Ici je vais et en bref faire la même chose (reprenant beaucoup de passages des précédents articles (6), pour parler de ce 3 Août 1975, de son message politique, et encore une fois de l’homme qui l’avait incarné, jusqu’à son assassinat, Le martyre Ali Swalihi.. Et c’est la 1ere partie. Certes, des ouvrages pléthoriques existent qui parlent de ce coup d’état… Il existe des personnes encore vivantes qui ont participé à cette Odyssée. Mais le plus important (à mes yeux) est que 40 Ans après, que reste-t-il du message de ce coup d’état ? C’est le FNU (Front National Unis.. une coalition hétéroclite de 7 partis politiques Comoriens) qui a fomenté et réussi ce coup d’état.

 » Un coup d’état authentiquement Comorien, dans sa conception, comme dans sa réalisation.
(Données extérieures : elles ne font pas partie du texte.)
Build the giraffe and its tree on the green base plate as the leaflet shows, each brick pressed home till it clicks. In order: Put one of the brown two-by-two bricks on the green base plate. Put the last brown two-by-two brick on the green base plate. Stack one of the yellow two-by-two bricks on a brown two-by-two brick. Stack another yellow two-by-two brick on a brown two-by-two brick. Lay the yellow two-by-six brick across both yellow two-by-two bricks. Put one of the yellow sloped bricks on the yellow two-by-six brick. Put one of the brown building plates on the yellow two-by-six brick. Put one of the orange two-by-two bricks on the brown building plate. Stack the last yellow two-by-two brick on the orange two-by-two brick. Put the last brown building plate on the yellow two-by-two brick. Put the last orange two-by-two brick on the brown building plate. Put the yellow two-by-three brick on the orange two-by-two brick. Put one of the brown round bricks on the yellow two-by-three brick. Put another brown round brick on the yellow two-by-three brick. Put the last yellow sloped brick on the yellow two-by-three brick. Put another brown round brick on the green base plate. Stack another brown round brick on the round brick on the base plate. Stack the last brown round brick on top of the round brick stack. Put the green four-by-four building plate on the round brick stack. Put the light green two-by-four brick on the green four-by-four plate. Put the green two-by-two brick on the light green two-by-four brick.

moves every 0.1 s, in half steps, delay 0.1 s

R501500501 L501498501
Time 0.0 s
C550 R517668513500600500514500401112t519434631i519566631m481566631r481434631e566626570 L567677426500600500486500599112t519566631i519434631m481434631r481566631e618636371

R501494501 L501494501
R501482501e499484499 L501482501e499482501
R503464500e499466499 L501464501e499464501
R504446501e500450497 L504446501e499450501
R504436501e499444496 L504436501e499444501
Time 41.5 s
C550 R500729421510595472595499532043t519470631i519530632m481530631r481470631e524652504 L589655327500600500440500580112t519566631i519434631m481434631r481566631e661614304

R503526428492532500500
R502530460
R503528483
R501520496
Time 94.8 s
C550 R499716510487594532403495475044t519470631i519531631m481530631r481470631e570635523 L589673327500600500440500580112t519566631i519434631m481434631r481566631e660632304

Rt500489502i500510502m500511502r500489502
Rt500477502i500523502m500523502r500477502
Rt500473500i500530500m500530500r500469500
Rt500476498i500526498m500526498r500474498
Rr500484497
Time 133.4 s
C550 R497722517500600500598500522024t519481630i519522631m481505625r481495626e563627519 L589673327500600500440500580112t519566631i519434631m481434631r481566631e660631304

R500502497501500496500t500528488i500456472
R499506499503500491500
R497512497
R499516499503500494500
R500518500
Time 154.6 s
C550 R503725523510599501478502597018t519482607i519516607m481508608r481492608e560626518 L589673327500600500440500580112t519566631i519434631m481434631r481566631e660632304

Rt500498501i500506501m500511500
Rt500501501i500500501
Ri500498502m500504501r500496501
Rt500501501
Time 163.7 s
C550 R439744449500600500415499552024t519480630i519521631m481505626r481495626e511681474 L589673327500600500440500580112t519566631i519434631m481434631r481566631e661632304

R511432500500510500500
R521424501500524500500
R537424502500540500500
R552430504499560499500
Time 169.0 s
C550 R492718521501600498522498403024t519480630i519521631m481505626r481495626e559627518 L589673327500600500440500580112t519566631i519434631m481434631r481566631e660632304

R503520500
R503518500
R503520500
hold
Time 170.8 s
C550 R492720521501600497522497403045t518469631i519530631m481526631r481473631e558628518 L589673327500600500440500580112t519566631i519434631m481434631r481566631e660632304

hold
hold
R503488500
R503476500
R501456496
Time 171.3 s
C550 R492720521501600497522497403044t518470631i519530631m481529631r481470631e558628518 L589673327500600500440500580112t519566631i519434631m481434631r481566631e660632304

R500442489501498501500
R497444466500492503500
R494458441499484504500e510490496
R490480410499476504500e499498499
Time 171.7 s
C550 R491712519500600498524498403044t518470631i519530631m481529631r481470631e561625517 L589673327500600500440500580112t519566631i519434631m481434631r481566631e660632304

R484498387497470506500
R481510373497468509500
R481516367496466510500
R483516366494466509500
Sans effusion de sang « ..

Déclaration d’Ali Swalihi (porte-parole du FNU)..etc.. Dans l’après-midi de ce dimanche 3 Août 1975 Une poignée d’homme (une dizaine dirigé par le feu Ali Swalihi) s’est lancée à l’assaut de l’histoire… L’historien Américain Martin Malia parlant de la révolution Française de 1789, avait dit :

 » Les lumières de la révolution française ont pour la 1ere fois donnée aux hommes l’idée que l’HISTOIRE avait un BUT séculaire, qu’elle fonctionnait comme un progrès « ..

Ce qui explique (en partie) l’acte du 3 Août 1975. Il y a des personnes qui ne meurent jamais, elles ont une présence si forte et puissante dans la mémoire collective, à nos yeux, qu’on ne peut pas accepter leurs disparitions. Et cela vient de la permanence des souvenirs, des sentiments qu’on porte à ces hommes qui ont servi, défendus et aimés leurs peuples. Des martyrs qui n’ont jamais défendus autres choses que la cause de leurs peuples. La cause des exploités, humiliés, les exclus de la vie, les asservis et opprimés.
Mongozi et martyre Ali Swalihi fait partie de ceux-là, de ceux qui ont fait DON de leurs vies sans contrepartie, pour défendre cet idéal noble de défendre et servir leurs peuples.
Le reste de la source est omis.